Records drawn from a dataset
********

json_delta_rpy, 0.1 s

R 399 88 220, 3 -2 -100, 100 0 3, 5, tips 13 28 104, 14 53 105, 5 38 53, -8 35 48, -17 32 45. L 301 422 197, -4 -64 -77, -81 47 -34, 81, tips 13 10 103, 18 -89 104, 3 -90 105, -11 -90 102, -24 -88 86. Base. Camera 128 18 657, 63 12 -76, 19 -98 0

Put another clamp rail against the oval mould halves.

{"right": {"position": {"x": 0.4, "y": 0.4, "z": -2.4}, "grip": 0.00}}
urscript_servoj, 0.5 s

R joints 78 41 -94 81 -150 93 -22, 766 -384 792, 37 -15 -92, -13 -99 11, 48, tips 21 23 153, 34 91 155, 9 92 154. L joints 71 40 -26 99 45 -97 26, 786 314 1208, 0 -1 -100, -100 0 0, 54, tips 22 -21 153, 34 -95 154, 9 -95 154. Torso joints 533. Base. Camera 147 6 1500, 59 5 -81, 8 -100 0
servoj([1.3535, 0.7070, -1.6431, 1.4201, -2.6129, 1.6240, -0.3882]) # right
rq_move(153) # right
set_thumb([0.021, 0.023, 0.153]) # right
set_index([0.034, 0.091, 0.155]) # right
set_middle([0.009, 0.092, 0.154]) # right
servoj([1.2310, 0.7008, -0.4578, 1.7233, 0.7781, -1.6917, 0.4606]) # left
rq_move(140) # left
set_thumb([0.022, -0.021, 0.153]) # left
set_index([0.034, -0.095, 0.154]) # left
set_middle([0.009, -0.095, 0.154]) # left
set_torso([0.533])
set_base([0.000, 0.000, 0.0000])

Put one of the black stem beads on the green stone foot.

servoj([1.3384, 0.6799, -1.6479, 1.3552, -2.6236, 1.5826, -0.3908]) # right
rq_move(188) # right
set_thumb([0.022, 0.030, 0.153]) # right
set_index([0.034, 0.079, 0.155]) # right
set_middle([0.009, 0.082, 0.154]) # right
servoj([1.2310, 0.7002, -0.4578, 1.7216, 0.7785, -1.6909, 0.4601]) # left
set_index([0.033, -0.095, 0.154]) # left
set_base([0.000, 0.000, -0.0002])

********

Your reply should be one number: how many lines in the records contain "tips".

2